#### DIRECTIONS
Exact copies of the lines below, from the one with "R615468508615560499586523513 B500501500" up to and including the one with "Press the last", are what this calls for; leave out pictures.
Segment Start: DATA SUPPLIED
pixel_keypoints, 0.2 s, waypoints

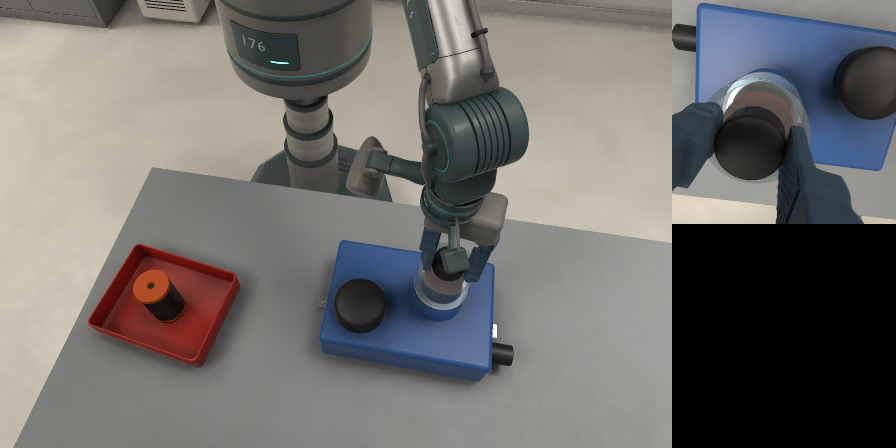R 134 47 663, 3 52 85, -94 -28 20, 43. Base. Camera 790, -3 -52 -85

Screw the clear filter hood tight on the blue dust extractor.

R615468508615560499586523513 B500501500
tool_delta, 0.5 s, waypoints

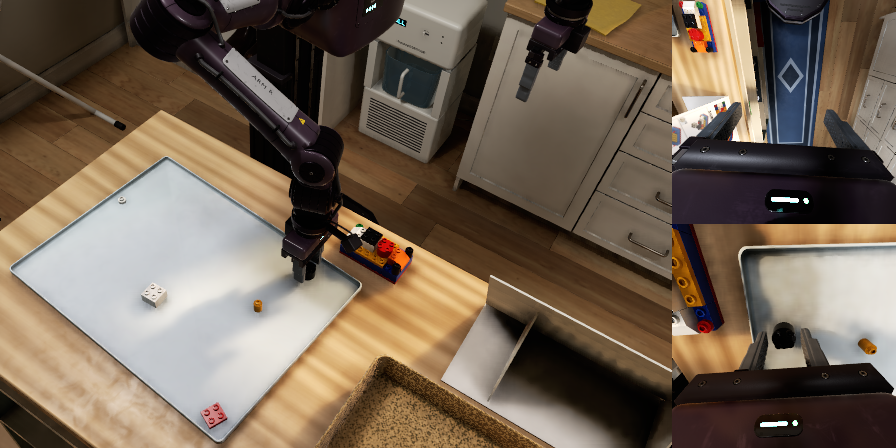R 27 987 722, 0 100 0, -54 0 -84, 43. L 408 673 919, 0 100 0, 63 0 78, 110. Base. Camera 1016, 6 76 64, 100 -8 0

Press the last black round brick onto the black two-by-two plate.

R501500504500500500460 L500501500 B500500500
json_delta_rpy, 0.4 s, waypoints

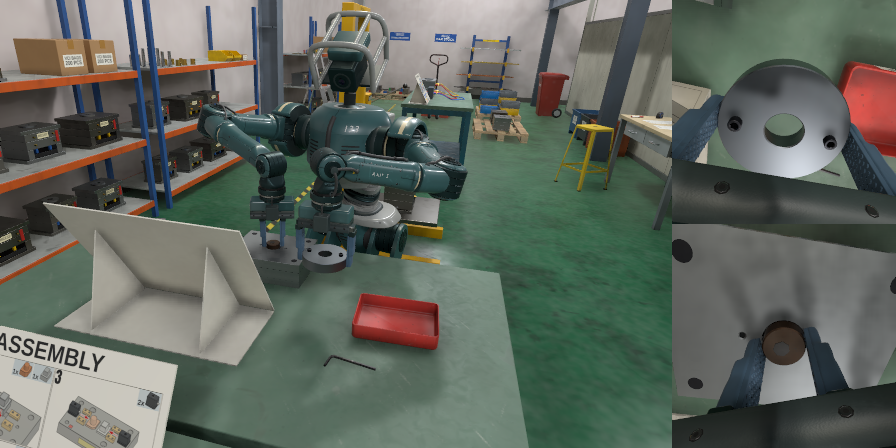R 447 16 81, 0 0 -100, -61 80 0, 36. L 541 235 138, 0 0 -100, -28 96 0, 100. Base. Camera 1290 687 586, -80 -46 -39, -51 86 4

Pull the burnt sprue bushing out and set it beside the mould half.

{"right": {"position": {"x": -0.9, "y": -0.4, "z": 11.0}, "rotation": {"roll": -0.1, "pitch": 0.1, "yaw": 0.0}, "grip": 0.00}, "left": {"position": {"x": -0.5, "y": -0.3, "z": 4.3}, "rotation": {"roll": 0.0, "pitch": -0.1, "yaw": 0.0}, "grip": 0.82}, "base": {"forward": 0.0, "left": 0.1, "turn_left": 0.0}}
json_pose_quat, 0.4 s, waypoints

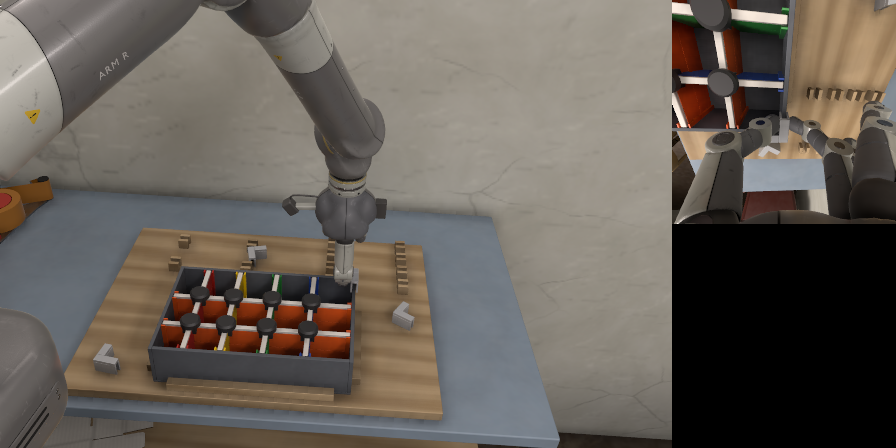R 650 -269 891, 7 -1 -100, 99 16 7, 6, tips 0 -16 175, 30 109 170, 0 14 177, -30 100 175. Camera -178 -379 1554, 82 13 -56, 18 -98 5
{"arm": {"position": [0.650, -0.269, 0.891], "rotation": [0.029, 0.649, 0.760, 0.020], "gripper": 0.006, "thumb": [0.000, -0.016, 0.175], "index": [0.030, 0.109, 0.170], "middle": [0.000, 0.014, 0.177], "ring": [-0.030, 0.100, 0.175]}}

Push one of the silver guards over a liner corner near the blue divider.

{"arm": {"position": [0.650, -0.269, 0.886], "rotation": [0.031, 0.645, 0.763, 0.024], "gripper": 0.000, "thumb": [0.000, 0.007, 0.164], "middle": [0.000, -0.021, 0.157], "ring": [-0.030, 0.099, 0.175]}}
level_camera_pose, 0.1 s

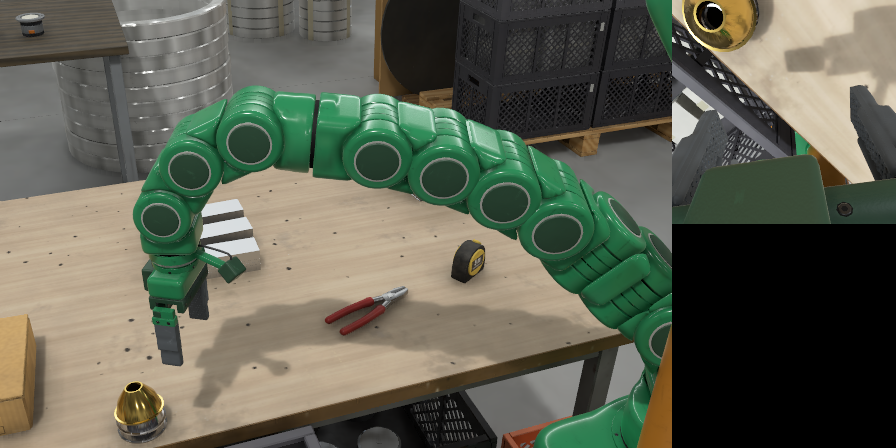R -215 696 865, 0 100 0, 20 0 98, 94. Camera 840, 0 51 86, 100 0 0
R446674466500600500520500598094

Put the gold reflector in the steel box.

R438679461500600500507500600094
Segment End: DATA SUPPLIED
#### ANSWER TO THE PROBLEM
R615468508615560499586523513 B500501500
tool_delta, 0.5 s, waypoints

R 27 987 722, 0 100 0, -54 0 -84, 43. L 408 673 919, 0 100 0, 63 0 78, 110. Base. Camera 1016, 6 76 64, 100 -8 0

Press the last black round brick onto the black two-by-two plate.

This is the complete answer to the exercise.